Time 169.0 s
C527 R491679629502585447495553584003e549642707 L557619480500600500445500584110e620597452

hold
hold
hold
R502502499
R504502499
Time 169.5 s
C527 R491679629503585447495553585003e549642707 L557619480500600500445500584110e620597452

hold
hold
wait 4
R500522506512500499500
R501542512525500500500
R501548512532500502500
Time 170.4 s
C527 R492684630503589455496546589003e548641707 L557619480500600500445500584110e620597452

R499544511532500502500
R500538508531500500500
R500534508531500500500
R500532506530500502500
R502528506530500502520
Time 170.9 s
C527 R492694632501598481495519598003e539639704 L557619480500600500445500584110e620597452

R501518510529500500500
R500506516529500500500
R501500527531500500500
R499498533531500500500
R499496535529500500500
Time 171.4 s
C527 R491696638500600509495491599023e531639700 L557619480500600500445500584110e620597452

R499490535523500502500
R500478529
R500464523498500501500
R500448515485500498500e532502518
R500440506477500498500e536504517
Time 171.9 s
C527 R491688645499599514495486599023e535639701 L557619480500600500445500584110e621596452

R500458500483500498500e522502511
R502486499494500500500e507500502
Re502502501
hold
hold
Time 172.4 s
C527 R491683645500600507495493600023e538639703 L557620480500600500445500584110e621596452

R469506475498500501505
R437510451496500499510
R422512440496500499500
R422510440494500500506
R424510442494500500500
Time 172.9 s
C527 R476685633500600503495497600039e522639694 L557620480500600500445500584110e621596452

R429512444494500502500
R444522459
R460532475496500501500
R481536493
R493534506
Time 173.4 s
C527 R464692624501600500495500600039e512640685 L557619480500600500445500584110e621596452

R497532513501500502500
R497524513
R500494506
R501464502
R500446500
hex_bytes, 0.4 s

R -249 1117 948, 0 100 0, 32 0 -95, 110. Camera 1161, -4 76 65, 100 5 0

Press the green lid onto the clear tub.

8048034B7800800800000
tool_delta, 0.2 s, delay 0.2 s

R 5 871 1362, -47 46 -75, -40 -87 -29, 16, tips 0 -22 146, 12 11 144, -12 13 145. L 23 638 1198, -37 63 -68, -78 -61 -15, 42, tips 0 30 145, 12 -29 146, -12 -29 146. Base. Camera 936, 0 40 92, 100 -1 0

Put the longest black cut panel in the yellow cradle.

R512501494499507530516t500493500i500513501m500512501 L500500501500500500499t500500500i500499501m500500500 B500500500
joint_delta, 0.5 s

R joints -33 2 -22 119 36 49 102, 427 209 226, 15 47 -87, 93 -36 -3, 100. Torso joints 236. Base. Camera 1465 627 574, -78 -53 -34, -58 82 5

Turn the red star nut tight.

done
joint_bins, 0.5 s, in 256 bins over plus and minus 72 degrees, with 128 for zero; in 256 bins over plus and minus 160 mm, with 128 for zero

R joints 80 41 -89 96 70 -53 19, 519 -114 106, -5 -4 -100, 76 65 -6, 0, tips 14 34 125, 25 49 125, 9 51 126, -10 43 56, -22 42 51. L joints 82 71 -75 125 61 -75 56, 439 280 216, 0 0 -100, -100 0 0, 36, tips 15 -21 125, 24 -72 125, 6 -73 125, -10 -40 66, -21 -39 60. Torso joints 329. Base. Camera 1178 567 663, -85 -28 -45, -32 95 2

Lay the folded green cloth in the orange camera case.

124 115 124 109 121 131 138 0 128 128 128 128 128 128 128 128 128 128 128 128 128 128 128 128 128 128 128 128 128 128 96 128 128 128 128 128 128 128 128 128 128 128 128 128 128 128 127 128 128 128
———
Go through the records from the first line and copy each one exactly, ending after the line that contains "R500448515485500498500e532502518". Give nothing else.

Time 169.0 s
C527 R491679629502585447495553584003e549642707 L557619480500600500445500584110e620597452

hold
hold
hold
R502502499
R504502499
Time 169.5 s
C527 R491679629503585447495553585003e549642707 L557619480500600500445500584110e620597452

hold
hold
wait 4
R500522506512500499500
R501542512525500500500
R501548512532500502500
Time 170.4 s
C527 R492684630503589455496546589003e548641707 L557619480500600500445500584110e620597452

R499544511532500502500
R500538508531500500500
R500534508531500500500
R500532506530500502500
R502528506530500502520
Time 170.9 s
C527 R492694632501598481495519598003e539639704 L557619480500600500445500584110e620597452

R501518510529500500500
R500506516529500500500
R501500527531500500500
R499498533531500500500
R499496535529500500500
Time 171.4 s
C527 R491696638500600509495491599023e531639700 L557619480500600500445500584110e620597452

R499490535523500502500
R500478529
R500464523498500501500
R500448515485500498500e532502518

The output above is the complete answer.